Resize a boot-from-volume instance with NFS destroys instance

Bug #1728603 reported by Jay Pipes on 2017-10-30
22
This bug affects 4 people
Affects Status Importance Assigned to Milestone
OpenStack Compute (nova)
High
Matt Riedemann
Ocata
High
Matt Riedemann
Pike
High
Matt Riedemann

Bug Description

Turns out that the fix for https://bugs.launchpad.net/nova/+bug/1666831 accidentally broke boot-from-volume setups that use NFS. In particular, this line:

https://github.com/openstack/nova/blob/stable/ocata/nova/virt/libvirt/driver.py#L1149

        if os.path.exists(inst_base) and not root_disk.exists():
            try:
                shutil.rmtree(inst_base)
            except OSError as e:
                if e.errno != errno.ENOENT:
                    raise

Causes the instance basedir which includes the instances libvirt.XML file to be deleted.

The above needs to be changed to this in order to prevent BFV instances from being destroyed on resize...

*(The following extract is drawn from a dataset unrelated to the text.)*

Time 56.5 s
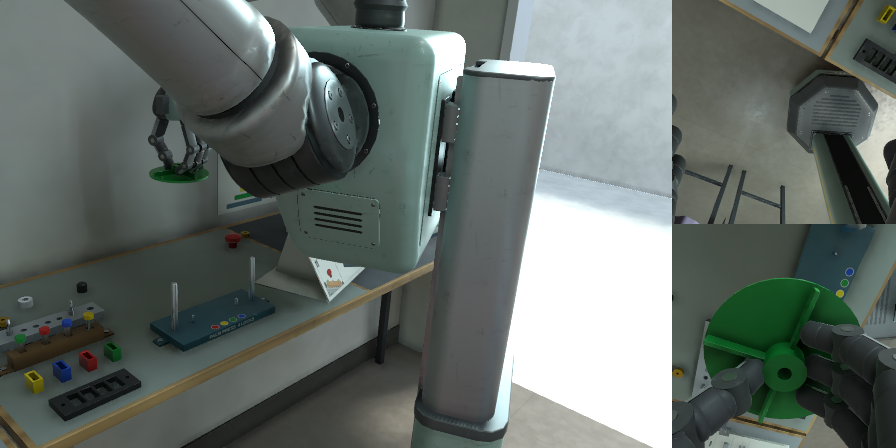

 if os.path.exists(inst_base) and not root_disk.exists() and not compute_utils.is_volume_backed_instance(instance._context, instance):

This bug was reported and the fix confirmed by Joris S'heeren

Matt Riedemann (mriedem) wrote :

The referenced change was backported to ocata so marking this as affecting pike and ocata:

https://review.openstack.org/#/c/441037/

Matt Riedemann (mriedem) wrote :

Note that we do run an NFS-based job in the nova experimental CI queue but I'd have to check if it runs any resize tests - it probably should, and those are likely broken.

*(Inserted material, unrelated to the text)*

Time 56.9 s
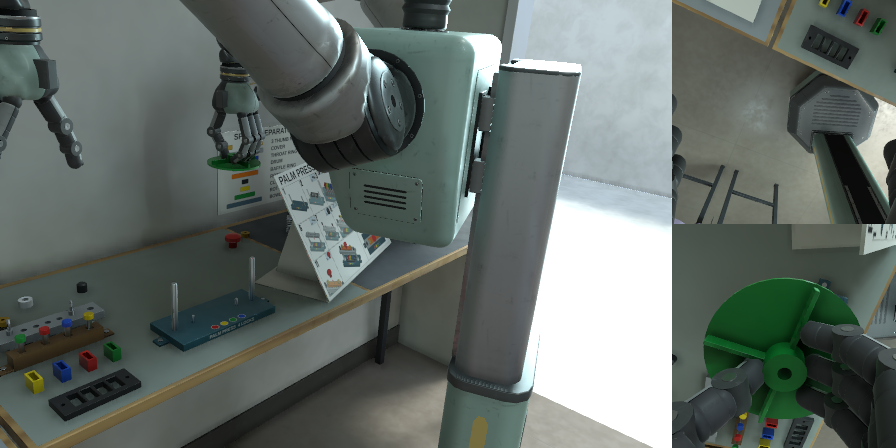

Matt Riedemann (mriedem) wrote :

So we do run resize tests in the NFS job:

http://logs.openstack.org/01/510201/10/check/legacy-tempest-dsvm-full-devstack-plugin-nfs/5911710/job-output.txt.gz#_2017-10-21_04_39_02_777135

But they don't fail on the regression, I'm assuming because the Tempest test doesn't actually try to do anything with the instance once the resize is confirmed? Or because it's not a boot from volume scenario?

tags: added: libvirt
Jay Pipes (jaypipes) wrote :

Yeah, it's the boot-from-volume thing that's the difference I believe.

description: updated
Matt Riedemann (mriedem) wrote :

I can't say I understand this really - why would the instance base directory that contains the libvirt domain xml files for the guest, which are ephemeral per compute host, be the same location as the root disk that is backed by the Cinder volume? Is the local ephemeral disk on the compute host the same NFS storage as the Cinder volumes?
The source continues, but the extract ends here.